Scientific classification
- Kingdom: Plantae
- Clade: Tracheophytes
- Clade: Angiosperms
- Clade: Eudicots
- Order: Caryophyllales
- Family: Cactaceae
- Subfamily: Cactoideae
- Genus: Echinopsis
- Species: E. cuzcoensis
- Binomial name: Echinopsis cuzcoensis (Britton & Rose) H.Friedrich & G.D.Rowley
- Synonyms: Cereus cuzcoensis (Britton & Rose) Werderm. 1931; Trichocereus cuzcoensis Britton & Rose 1920; Azureocereus deflexispinus Backeb. 1958; Cereus deflexispinus Rauh & Backeb. 1956 publ. 1957; Echinopsis knuthiana (Backeb.) H.Friedrich & G.D.Rowley 1974; Echinopsis tarmaensis (Rauh & Backeb.) H.Friedrich & G.D.Rowley 1974; Echinopsis tulhuayacensis (Ochoa ex Backeb.) H.Friedrich & G.D.Rowley 1974; Trichocereus cuzcoensis var. knuthianus (Backeb.) F.Ritter 1958; Trichocereus knuthianus Backeb. 1937; Trichocereus tarmaensis Rauh & Backeb. 1956 publ. 1957; Trichocereus tulhuayacensis Ochoa ex Backeb. 1957;

= Echinopsis cuzcoensis =

- Authority: (Britton & Rose) H.Friedrich & G.D.Rowley
- Conservation status: LC
- Synonyms: Cereus cuzcoensis , Trichocereus cuzcoensis , Azureocereus deflexispinus , Cereus deflexispinus , Echinopsis knuthiana , Echinopsis tarmaensis , Echinopsis tulhuayacensis , Trichocereus cuzcoensis var. knuthianus , Trichocereus knuthianus , Trichocereus tarmaensis , Trichocereus tulhuayacensis

Species of cactus

Echinopsis cuzcoensis is a species of Echinopsis cactus found in Peru.
==Description==
Echinopsis cuzcoensis grows tree-shaped with numerous, somewhat spreading branches and reaches heights of 5 to 6 meters. The cylindrical shoots are green. There are seven to eight low and rounded ribs. The areoles on them are 1 to 1.5 cm apart. About twelve very strong, stiff thorns emerge from them and are swollen at their base. The thorns are up to 7 cm long.
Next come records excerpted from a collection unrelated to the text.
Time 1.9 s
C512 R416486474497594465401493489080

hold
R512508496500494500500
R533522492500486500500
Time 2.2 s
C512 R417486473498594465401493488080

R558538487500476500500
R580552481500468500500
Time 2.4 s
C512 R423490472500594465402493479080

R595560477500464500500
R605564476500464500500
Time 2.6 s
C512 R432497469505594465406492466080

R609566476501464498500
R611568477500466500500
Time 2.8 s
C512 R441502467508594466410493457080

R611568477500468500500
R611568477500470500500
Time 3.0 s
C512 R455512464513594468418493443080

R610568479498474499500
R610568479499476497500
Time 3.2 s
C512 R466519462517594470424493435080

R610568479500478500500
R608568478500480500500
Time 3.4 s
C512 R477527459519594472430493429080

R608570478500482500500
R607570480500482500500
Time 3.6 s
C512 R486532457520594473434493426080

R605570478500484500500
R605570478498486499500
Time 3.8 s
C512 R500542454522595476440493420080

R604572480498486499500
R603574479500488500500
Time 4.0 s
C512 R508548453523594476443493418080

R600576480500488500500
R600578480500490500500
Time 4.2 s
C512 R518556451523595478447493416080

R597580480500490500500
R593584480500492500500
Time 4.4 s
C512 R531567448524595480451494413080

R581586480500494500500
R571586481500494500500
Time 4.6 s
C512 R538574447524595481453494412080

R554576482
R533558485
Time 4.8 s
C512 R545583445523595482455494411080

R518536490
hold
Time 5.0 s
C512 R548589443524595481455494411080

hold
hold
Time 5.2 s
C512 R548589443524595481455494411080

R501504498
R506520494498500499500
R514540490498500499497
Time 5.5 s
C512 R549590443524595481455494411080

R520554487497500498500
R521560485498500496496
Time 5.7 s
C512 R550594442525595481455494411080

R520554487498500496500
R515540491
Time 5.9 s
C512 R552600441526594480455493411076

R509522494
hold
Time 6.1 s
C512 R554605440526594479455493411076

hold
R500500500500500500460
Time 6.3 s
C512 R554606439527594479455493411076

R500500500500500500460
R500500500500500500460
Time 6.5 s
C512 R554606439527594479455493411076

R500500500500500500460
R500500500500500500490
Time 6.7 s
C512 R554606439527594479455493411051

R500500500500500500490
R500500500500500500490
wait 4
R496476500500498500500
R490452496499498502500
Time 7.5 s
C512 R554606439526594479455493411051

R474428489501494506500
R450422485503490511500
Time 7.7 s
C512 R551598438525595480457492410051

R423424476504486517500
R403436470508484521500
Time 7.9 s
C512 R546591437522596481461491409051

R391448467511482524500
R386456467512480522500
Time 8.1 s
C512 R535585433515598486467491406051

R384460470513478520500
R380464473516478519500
The funnel-shaped, white flowers are fragrant. They are open day and night. The flowers are 12 to 14 cm long.

==Distribution==
Echinopsis cuzcoensis is widespread in the Cusco region of Peru at altitudes of 3100 to 3600 meters.
==Taxonomy==
The first description by Nathaniel Lord Britton and Joseph Nelson Rose was published in 1920 as Trichocereus cuzcoensis. The specific epithet cuzcoensis refers to the occurrence of the species near the Peruvian city of Cusco. Nomenclature synonyms are Cereus cuzcoensis (Britton & Rose) Werderm. (1931) and Trichocereus cuzcoensis Britton & Rose (1920).